How to build Event-Driven Distributed Systems in Golang


In this post, the author will give an overview of how to write event-driven distributed systems in Golang, with gRPC, NATS JetStream, and CockroachDB. As a Golang developer and a solutions architect, my favorite technologies include gRPC, NATS ecosystem, and CockroachDB. I will use these technologies to demonstrate a simple demo of event-driven architecture to solve some practical challenges of building distributed systems in general, particularly Microservices based distributed systems. This post will also give a brief idea about Event Sourcing and CQRS.

Practical challenges of building distributed systems and microservices

Although people who have never worked on distributed systems from an engineering perspective have been aggressively claiming and marketing that Microservices architecture is all about containers and Kubernetes, in reality, Microservices architecture is all about functional decomposition. Although we may use containers and Kubernetes for infrastructure, the fundamental idea of Microservices architecture is functional decomposition for building highly-scalable systems. Because we decompose larger systems into several autonomous services, it may bring new kinds of complexities, especially this may make it hard to make transactions that span in multiple microservices and querying data where data is scattered in multiple databases owned by individual microservices.

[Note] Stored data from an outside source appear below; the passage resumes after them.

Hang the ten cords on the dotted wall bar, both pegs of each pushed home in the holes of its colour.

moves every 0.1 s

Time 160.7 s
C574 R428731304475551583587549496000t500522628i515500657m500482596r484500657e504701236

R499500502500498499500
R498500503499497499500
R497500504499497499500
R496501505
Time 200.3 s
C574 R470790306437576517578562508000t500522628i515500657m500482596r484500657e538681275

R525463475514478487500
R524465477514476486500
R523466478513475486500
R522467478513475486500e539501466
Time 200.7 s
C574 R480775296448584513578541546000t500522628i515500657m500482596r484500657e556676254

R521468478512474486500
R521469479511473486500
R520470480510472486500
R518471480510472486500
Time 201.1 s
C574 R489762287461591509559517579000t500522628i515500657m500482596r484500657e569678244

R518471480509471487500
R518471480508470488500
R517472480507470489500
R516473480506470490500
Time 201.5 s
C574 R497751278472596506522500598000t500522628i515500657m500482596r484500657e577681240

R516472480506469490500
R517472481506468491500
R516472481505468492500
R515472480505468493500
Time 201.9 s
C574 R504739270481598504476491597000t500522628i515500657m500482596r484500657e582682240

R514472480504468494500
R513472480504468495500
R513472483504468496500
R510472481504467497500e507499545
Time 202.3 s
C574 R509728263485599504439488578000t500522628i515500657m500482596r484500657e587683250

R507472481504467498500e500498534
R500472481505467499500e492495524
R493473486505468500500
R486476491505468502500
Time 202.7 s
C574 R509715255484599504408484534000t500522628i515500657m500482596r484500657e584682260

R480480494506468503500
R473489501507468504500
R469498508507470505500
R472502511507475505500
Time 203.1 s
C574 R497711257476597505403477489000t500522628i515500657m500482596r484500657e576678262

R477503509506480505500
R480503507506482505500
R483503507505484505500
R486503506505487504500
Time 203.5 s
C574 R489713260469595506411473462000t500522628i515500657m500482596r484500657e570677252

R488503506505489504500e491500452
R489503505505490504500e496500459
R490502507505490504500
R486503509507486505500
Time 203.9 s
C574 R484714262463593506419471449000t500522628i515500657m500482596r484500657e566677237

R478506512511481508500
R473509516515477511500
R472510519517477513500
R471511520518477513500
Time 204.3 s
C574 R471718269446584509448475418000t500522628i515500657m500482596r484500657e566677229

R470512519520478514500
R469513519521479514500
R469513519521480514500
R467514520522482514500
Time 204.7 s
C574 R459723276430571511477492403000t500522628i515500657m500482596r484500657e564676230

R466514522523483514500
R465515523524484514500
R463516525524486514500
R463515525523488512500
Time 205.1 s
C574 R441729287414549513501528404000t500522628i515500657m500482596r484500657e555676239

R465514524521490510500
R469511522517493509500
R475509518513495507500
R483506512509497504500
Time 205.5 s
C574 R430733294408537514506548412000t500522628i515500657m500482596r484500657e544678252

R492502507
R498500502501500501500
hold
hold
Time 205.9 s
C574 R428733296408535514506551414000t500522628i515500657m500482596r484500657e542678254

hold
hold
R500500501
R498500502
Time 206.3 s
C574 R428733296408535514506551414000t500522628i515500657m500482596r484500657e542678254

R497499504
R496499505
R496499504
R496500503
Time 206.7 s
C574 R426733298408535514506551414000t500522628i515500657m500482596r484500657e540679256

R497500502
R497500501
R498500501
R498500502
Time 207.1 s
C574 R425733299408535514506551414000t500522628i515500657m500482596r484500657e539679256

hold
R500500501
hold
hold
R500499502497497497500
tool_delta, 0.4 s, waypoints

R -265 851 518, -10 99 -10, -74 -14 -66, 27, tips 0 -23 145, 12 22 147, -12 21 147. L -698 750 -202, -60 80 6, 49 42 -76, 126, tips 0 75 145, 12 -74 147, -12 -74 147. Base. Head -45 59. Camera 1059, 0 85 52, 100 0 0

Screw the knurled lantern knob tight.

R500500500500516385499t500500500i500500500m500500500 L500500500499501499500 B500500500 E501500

Challenges for managing distributed transactions and querying data from decentralized data stores

Because we broke up a monolithic system into several autonomous services, the data is scattered amongst several databases owned by individual microservices. This creates a lot of complexity in your applications and architecture. For example, a business transaction may span multiple microservices. Let’s say you build an e-commerce system with a Microservices architecture were placing an order would be initially handled by OrderService — a microservice, then payment processing might be done by another service — a PaymentService, and so on. And another challenge is querying data from multiple databases. You can easily perform join queries from a single database with a monolithic database. Because the monolithic database is moved into several databases as part of the decomposition of functional components, you can’t simply execute join queries, thus you must get data from multiple databases. Here you don’t have any centralized database.